Nos últimos anos, a Magá tinha ido viver para o seu querido Alentejo – era uma exilada na cidade que aquecia o ânimo com histórias e cantigas de outros tempos, de outro mundo que eu fui conhecendo através dela. Sempre gostei de ouvir cantar. Sempre gostei de ouvir histórias. E as que a Magá me contavam tinham um saber ancestral e misterioso que só redescobri muitos anos mais tarde quando trabalhei na recolha de algumas lendas tradicionais portuguesas. Falavam de mouras encantadas e de grutas misteriosas, de poços sem fundo e de tesouros escondidos, de serras povoadas de fantasmas e de pedras que choram. Muitas vezes adormeci ao som das suas canções. Muitas vezes as suas histórias me transportaram a mundos fantásticos, que eu nem sonhava que existiam, num recanto qualquer das nossas imaginações, da dela que nunca me contava a mesma história exactamente da mesma maneira, e da minha que reproduzia imagens que só eu podia ver.

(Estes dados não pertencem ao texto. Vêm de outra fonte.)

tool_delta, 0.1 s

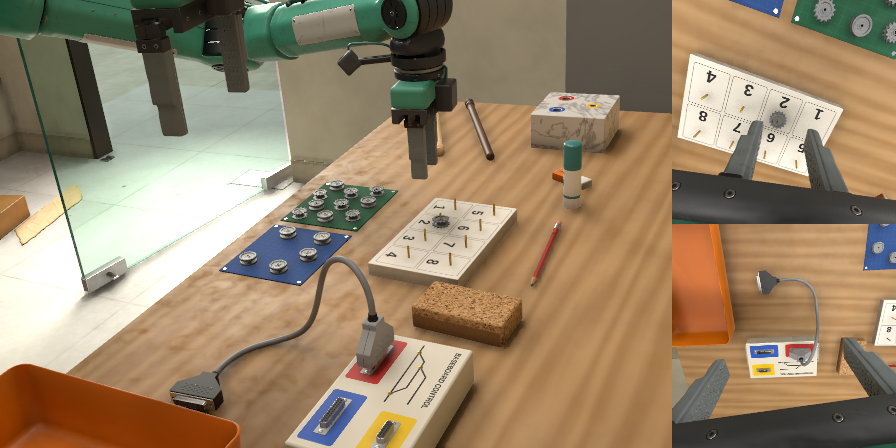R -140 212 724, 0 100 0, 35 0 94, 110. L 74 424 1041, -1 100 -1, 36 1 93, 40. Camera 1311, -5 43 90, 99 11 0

Não quis que nos avisassem de que estava doente. Quando os tratamentos a obrigaram a voltar para Lisboa, nunca nos disse que aqui estava, sempre nos deixou acreditar que continuava lá, nas terras do sol e do pão. Quando o cabelo lhe caiu, deixou de sair de casa. Não suportava os olhares de pena que as pessoas lhe dirigiam. Proibiu o marido de nos dizer que tinha morrido até que o funeral estivesse terminado. Ele cumpriu. Compreendo a sua decisão, mas não me conformo. Queria tê-la visto mais vezes. É sempre assim – nunca temos tempo suficiente com as pessoas de quem gostamos. Ficamos sempre frágeis e infantis quando alguém nos morre. É uma parte do nosso passado que desaparece, é menos uma pessoa neste mundo a amar-nos. Ficam as memórias, fica tudo o que aprendemos, mas fica também uma grande tristeza, que o tempo vai atenuando e que se vai tornando mais suave, tal como as rochas que a água foi aos poucos esculpindo.

Onde quer que a Magá esteja, espero que esteja em paz. Se algumas coisas perduram para lá da vida, então que a dor não seja uma delas.